Existing Leap shareholders will receive the right to a royalty,
under certain circumstances, based on future net sales. The
combined company is expected to have a minimum of $30 million of cash at closing to finance future
operations.
"The combination with Macrocure positions our organization as a
leading immuno-oncology company with sufficient capital to advance
our pipeline of first-in-class monoclonal antibodies through
significant value-creating events," commented Christopher K. Mirabelli, PhD, CEO of Leap.
"Importantly, we anticipate achieving substantial clinical
milestones over the course of 2016 and 2017. We plan to
present data and initiate randomized studies for DKN-01, our lead
development candidate, which has demonstrated clinical activity in
esophageal cancer and cholangiocarcinoma when combined with
chemotherapy; and we expect to report data from a repeat-dose study
of TRX518, a novel GITR agonist monoclonal antibody which is
believed to enhance an immune anti-tumor response."
"After careful review of many alternatives, the executive team
and Board of Directors of Macrocure believe this transaction
provides great potential for our shareholders," said Nissim Mashiach, President and Chief Executive
Officer of Macrocure Ltd. "Leap Therapeutics has a maturing
pipeline of novel drug candidates focused on key immuno-oncology
targets that are designed to provide new and valuable treatment
options for patients suffering from aggressive
cancers. Furthermore, Leap's experienced management team has a
track record relating to public and private companies and drug
development success."
The executive team of Leap Therapeutics will remain in their
positions in the combined entity that will be based out of Leap
Therapeutics' current corporate office in Cambridge, Massachusetts. The combined
entity's leadership team will consist of Christopher K. Mirabelli, PhD, who will serve as
Chief Executive Officer and Chairman of the Board of Directors,
Augustine Lawlor as Chief Operating
Officer, and Douglas E. Onsi as
Chief Financial Officer. At the closing, two Macrocure
designated individuals, including Nissim
Mashiach, will join Leap's Board of Directors.
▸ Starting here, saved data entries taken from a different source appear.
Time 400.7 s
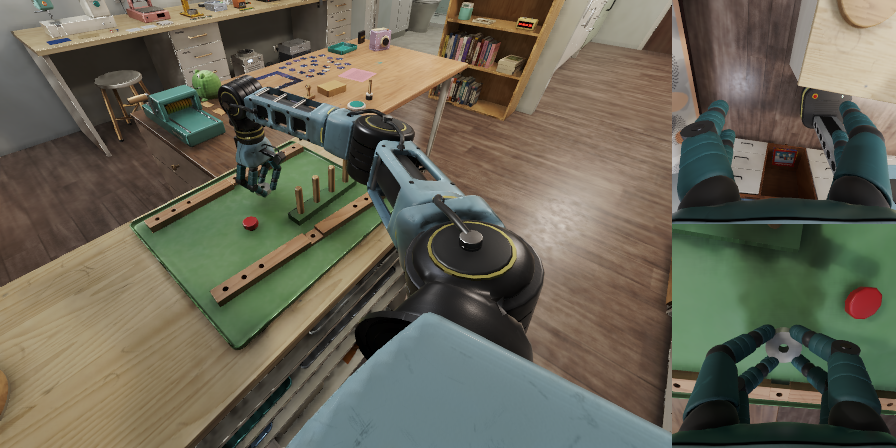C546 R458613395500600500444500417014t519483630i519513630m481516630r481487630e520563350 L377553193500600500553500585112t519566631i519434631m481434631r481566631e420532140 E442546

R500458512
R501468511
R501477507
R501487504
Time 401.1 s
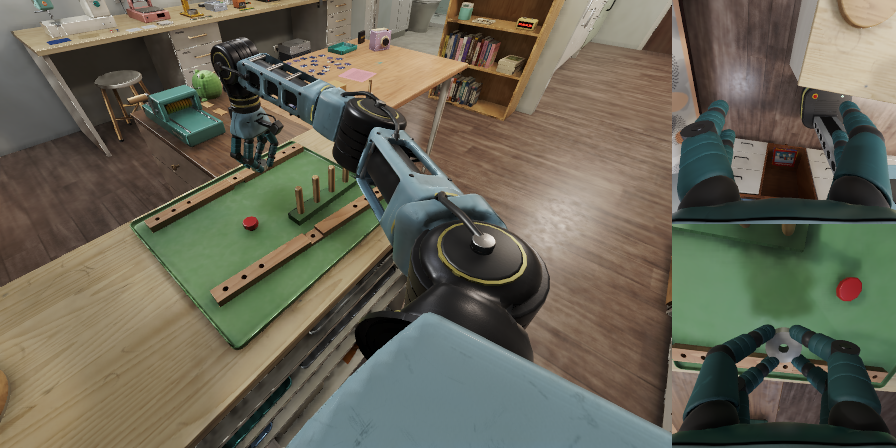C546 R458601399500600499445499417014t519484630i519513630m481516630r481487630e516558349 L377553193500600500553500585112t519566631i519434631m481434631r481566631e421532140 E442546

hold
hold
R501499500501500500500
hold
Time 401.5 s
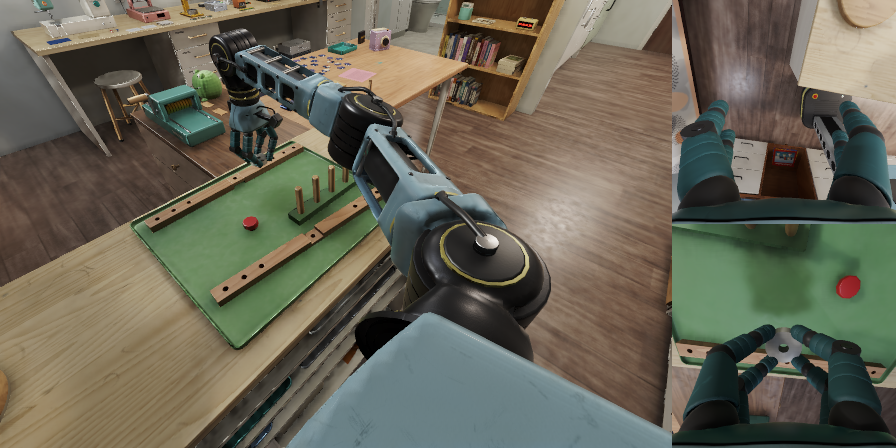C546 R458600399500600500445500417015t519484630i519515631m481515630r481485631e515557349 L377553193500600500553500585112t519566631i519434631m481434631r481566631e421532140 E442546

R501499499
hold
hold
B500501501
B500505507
The Board of Directors of both companies have unanimously
approved the proposed merger. Macrocure's shareholders who
hold approximately 51% of Macrocure's voting shares, have entered
into agreements in support of the proposed transaction. While
these agreements assure the approval of the merger, all Macrocure
shareholders will be asked to vote on the merger at a meeting of
shareholders. Additionally, entities affiliated with
HealthCare Ventures and Eli Lilly, which own all of Leap's
outstanding voting shares, have entered into agreements in support
of the proposed transaction. The transaction is expected to
close near year-end, subject to shareholder approval and other
customary closing conditions which are set forth in the merger
agreement.
Raymond James is serving as
exclusive financial advisor to Macrocure Ltd.
Leap expects to file a registration statement on Form S-4 with
the U.S. Securities and Exchange Commission to register the shares
of common stock to be issued in the merger. The registration
statement will contain more detailed information about the
transaction, as well as information about the respective companies.
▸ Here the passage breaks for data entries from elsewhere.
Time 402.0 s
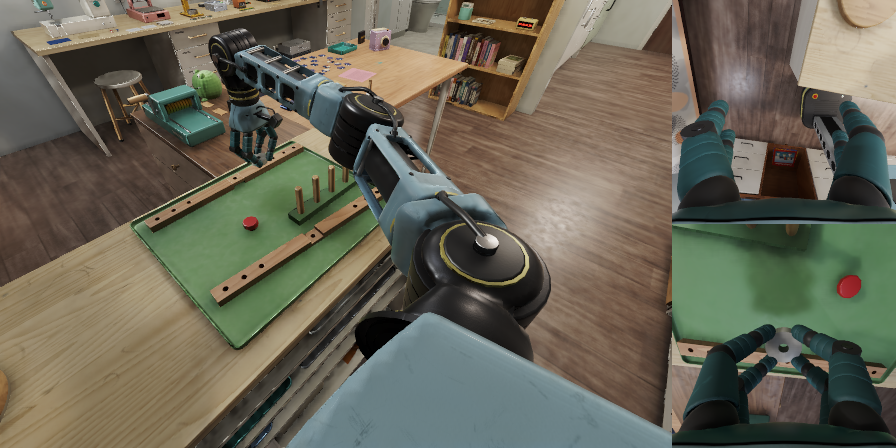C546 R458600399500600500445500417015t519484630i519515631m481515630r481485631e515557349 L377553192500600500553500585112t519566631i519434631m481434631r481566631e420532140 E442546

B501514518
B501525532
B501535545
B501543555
In addition, Macrocure expects to file a current report on Form 6-K
shortly regarding the transaction. Macrocure also will be mailing a
proxy statement to its shareholders, which will be filed on a
current report on Form 6-K and attached as an appendix to Leap's
Form S-4 registration statement.
About DKN-01
DKN-01 is a humanized monoclonal IgG4 monoclonal antibody with
neutralizing activity against the Dickkopf-1 protein. DKN-01 is
currently being studied in clinical trials in esophageal cancer and
cholangiocarcinoma. DKN-01 demonstrated clinical activity as a
single agent in patients with non-small cell lung cancer in a Phase
1 dose escalation study that was presented at the American Society
for Clinical Oncology (ASCO) 2014 Annual Meeting and in combination
with paclitaxel in patients with esophageal cancer in a study that
was presented at the European Society for Medical Oncology (ESMO)
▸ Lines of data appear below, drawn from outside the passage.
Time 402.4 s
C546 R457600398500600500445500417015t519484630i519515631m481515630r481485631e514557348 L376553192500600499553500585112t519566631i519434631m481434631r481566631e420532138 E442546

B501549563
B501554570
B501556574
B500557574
World GI Congress in 2016. Additional data from the study of
DKN-01 plus the combination of gemcitabine and cisplatin in
patients with cholangiocarcinoma will be presented at the ESMO
Annual Meeting in October 2016.
About TRX518
TRX518 is a humanized aglycosyl IgG1 monoclonal antibody with
agonist activity targeting GITR. TRX518 has been shown to bind and
activate GITR through bivalent binding to the receptor. TRX518 was
engineered to remove Fc-receptor interactions to prevent
complement-mediated cytolysis and antibody-mediated depletion of
leukocytes expressing GITR. TRX518 surrogate antibodies have been
effective in preclinical animal models, prolonging survival or
enhancing immune responses when combined with chemotherapeutics and
checkpoint inhibitors. Initial clinical data on TRX518 was
presented at the ASCO 2016 Annual Meeting.
About Leap Therapeutics
Leap Therapeutics is an immuno-oncology company with two
clinical stage programs. Leap's most advanced clinical candidate,
DKN-01, is a humanized monoclonal antibody targeting the Dickkopf-1
(DKK1) protein. DKN-01 is in clinical
trials in esophageal cancer and cholangiocarcinoma. Leap's second
clinical candidate, TRX518, is a novel, humanized GITR agonist
monoclonal antibody designed to enhance the immune system's
anti-tumor response. TRX518 is in clinical trials in patients with
advanced solid tumors. For more information about Leap
Therapeutics, please visit http://www.leaptx.com .
About Macrocure Ltd.
Macrocure Ltd. is a clinical-stage biotechnology company that
was focused on developing a novel therapeutic platform to address
chronic and hard-to-heal wounds. For more information, please visit
www.macrocure.com.
Cautionary Note Regarding Forward-Looking
Statements
This press release includes forward-looking statements that are
not historical facts, such as statements regarding assumptions and
results related to financial results, forecasts, clinical trials,
and regulatory authorizations. Words such as "will,"
"expect," "anticipate," "plan," "believe," "design," "may,"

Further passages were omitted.